The Covid-19 pandemic and Israel’s cross-border war with Hamas were among the catalysts that fired up antisemitism last year.
Antisemites and their fellow travellers claimed that Jews were involved in the spread of the deadly disease and profited by it.
Albert Bourla, the chief executive officer of the Pfizer drug company, was cited as an offender. In Greece, Bourla’s birthplace, a far-right rag published a photograph of him alongside Joseph Mengele, the German physician who selected newly-arrived Jews to be gassed at Auschwitz and who conducted gruesome medical experiments on Jewish inmates.
The fourth war pitting Israel against Hamas aroused rage among Palestinians and their supporters outside the Middle East. Hotheads among them assaulted Jews in the Diaspora, confirming the thesis that anti-Zionism and antisemitism merge into perfect symmetry during a crisis.
There is nothing new here. From the birth of Israel onward, Jews in Arab lands were maligned, marginalized, imprisoned, persecuted and driven out of their homes in countries ranging from Egypt and Syria to Libya and Yemen.
Yet, as the Anti-Defamation League reports, antisemitism rears its head even in the most tolerant of nations.
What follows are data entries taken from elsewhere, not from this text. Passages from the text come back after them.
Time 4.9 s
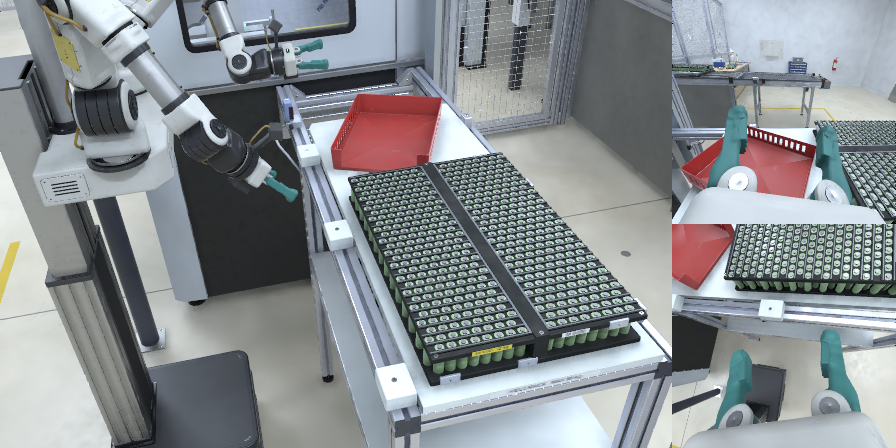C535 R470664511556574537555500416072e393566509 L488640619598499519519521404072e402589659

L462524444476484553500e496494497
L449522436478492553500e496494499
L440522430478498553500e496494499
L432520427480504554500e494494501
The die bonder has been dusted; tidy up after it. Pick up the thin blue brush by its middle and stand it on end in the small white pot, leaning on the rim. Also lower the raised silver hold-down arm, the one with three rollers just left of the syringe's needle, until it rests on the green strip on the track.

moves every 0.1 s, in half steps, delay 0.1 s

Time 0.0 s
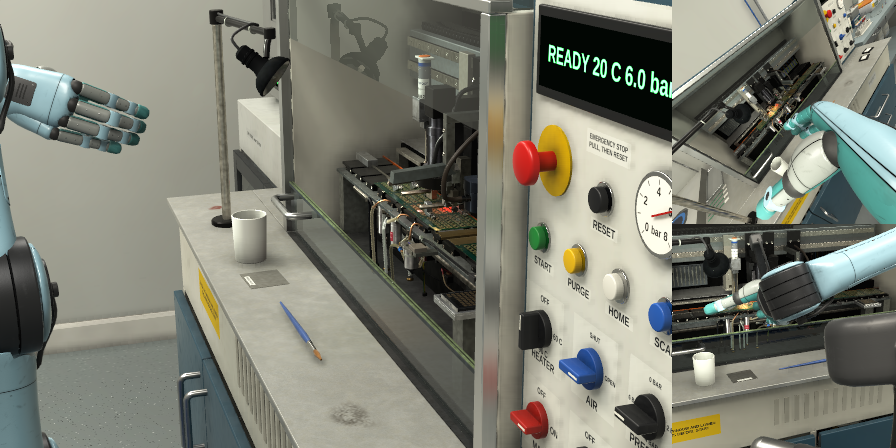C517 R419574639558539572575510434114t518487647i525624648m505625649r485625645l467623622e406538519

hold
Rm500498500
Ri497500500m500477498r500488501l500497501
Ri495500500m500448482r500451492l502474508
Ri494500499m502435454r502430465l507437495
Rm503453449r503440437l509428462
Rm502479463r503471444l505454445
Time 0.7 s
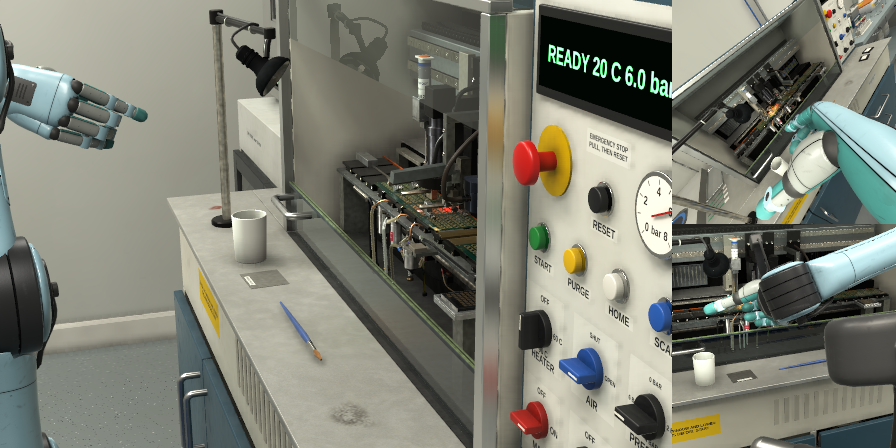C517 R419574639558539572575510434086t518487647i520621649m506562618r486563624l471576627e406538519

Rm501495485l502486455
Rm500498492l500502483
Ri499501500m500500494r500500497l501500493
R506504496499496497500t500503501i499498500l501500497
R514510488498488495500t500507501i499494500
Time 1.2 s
In the United States last year, the number of recorded antisemitic incidents rose to a new height of 2,717, representing a 34 percent increase over the previous year.
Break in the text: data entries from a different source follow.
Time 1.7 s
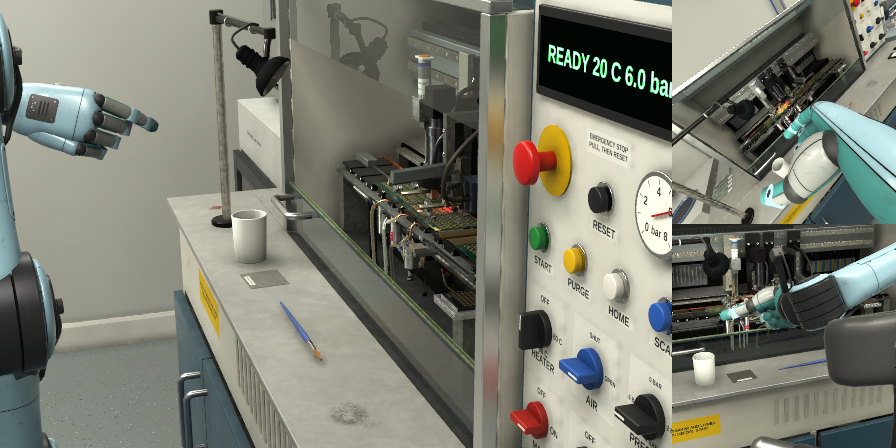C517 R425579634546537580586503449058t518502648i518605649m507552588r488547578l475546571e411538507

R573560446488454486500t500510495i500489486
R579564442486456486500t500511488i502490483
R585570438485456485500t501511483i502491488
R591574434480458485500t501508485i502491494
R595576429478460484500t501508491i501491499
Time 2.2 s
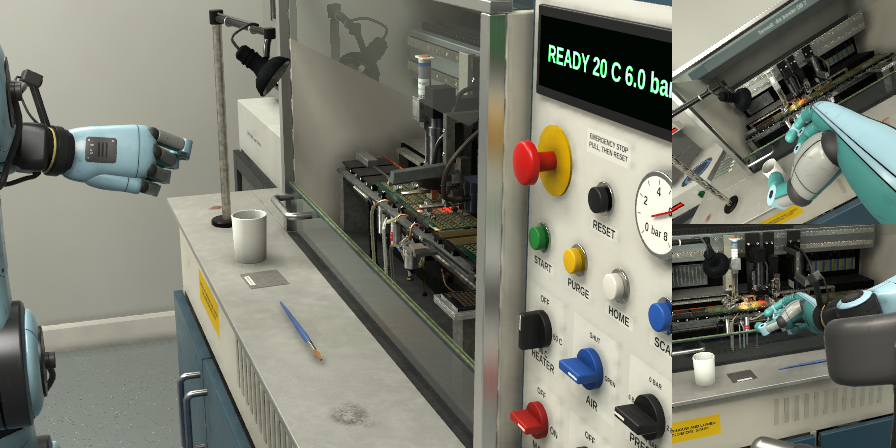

There is no single cause for this spike, according to Jonathan Greenblatt, the chief executive officer of the Anti-Defamation League. “But we do know that Jews are experiencing more antisemitic incidents than we have had in this country in at least 40 years,” he said in its annual report.
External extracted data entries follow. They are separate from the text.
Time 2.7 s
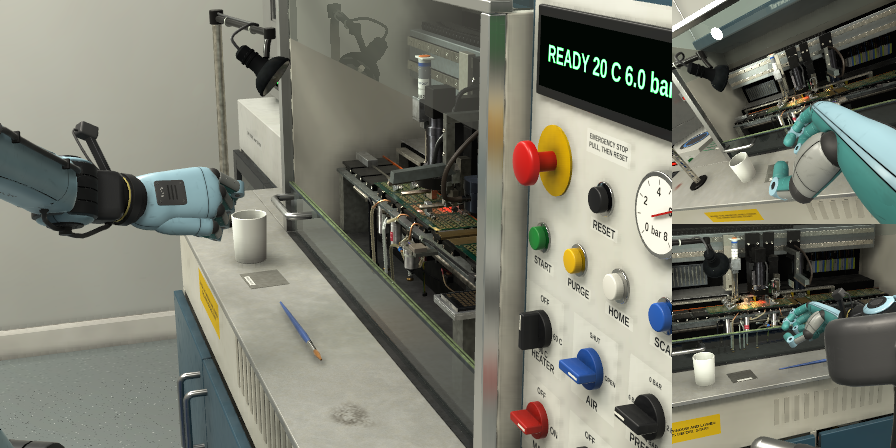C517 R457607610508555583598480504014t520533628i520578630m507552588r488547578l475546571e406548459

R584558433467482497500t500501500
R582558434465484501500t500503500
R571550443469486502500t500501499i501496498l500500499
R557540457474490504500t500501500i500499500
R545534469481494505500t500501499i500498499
By his reckoning, political instability and polarization are two of the drivers of antisemitism.
There is a silver lining in the dark clouds. For the second consecutive year, not a single American Jew was killed during an antisemitic incident.
Jews in Canada have not been murdered in antisemitic attacks, but in 2021, B’nai Brith says, there were 2,799 anti-Jewish hate crimes, a seven percent increase from the year before. These crimes encompassed beatings, vandalism of synagogues and swastika daubings in schools. The majority of victims appear to have been Orthodox Jews.
“If you are Jewish, you are more likely to be a victim of a hate crime by far than if you are a member of another minority,” says B’nai Brith’s senior legal counsel, David Matas.
Melissa Lantsman, a Conservative Party member of Parliament who represents the greater Toronto riding of Thornhill, believes that Canada is experiencing a “rising tide” of antisemitism.
Taken together, the upsurge of antisemitism around the globe should be an admission that efforts to minimize it or nip it in the bud have failed miserably, notwithstanding the extensive resources that have been poured into its containment or eradication.
Antisemitism has festered for centuries, rising and falling in cycles, but it has never disappeared. This is the sobering lesson to be learned by optimists who believe it can be reined in or stamped out.